Describe your most memorable vacation.

In the closing years of the Soviet Union, wherein the West began to be hopeful about the effects of Mikhail Gorbachev as a new kind of leader in charge, Geoff and I set off a package trip offered by the Soviet state tourist organisation, Intourist. The classic tour involved a flight to Moscow for a stay there with various tours, a train journey overnight to the then Leningrad with more tours and a flight back home there.
Of course, the sights were wonderful, but the memories that stay with me are not the onion domes of St Basil’s in the Kremlin, the Winter and Summer Pace in Leningrad, and so much else but the feel of the people and the place. Riding a public trolleybus was strange but fascinating. 5 kopecks, a vanishingly small amount, bought any journey in Moscow then. It was bought by purchasing a ticket on an automated box by the doors. Most could not get near the box, and the automatic response of Moscow citizens was for huge quantities of 5 kopeck coins to be passed across the bus and tickets passed back. How each coin married to each ticket seemed a mystery but it worked even though the air above the multiple heads seemed a network of interchanging hands.
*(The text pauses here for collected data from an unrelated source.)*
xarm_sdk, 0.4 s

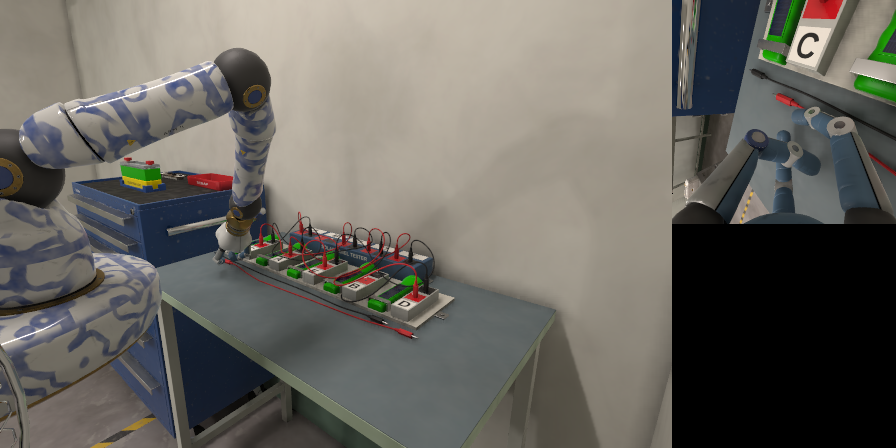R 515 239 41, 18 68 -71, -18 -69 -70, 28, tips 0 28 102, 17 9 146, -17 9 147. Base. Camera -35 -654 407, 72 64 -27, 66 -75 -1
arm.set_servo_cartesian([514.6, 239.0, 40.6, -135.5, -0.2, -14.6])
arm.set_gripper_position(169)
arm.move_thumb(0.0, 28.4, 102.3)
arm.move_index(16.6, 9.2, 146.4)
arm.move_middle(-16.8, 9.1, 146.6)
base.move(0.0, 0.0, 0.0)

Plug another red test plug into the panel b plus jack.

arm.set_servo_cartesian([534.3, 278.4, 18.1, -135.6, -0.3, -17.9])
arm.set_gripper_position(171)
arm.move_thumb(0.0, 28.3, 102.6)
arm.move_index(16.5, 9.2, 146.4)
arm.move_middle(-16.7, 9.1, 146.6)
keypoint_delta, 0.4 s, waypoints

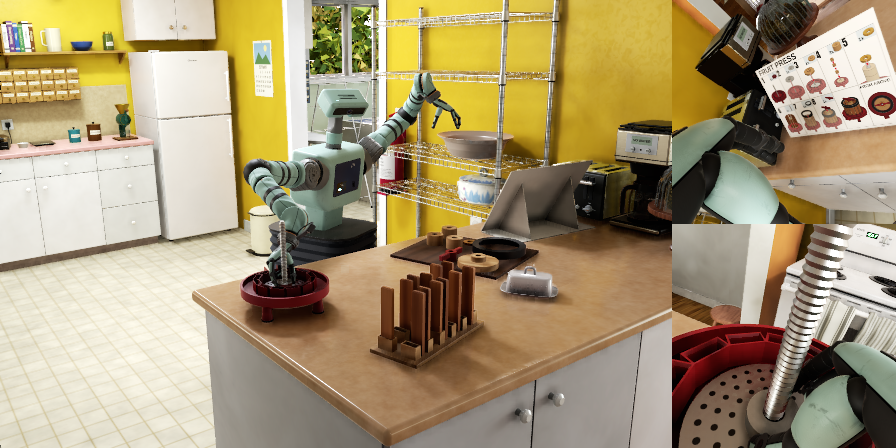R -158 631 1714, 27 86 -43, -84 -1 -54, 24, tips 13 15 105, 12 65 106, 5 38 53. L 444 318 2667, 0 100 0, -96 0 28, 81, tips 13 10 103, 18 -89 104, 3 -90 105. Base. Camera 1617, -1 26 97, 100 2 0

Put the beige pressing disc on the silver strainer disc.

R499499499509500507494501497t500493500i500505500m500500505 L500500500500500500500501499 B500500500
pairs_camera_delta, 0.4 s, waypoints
Of course, in Red Square, we saw the Kremlin and St Basil’s whilst declining to jump the queue of patient but obviously disgruntled Soviet citizens, at the privilege given to foreign currency bearing Western tourists, herded through by Intourist workers, to see Lenin in his tomb. But the memorable highlight was the GUM shopping mall over the square from the Kremlin, not only for its exterior but its interior of Soviet public manners and rituals:

Inside a department store in GUM the air was filled by the mechanisms of retail in the 1950s in the West, air tubes carrying money between different parts of the system and incredibly long triplex queues – for you queued first to secure the item from a salesperson, securing from them a note of purchase, and then queued again to pay for it, securing a note of sale and then queued again to secure the item. The system was more than bizarre and frustrating. Meanwhile Soviet citizens queued patiently. And, of course Western tourists had Intourist shops that only tourists could use in which foreign currency alone was usable.

In Leningrad and Moscow, the highlight was walking the wide boulevards (and using the Moscow Metro of course), especially at night where the absence of the light that is shed by commodification and the neon advertising by which it was lit up streets in London and New York with branded glare.

This was truly memorable. It has gone – its replacement the real nightmare.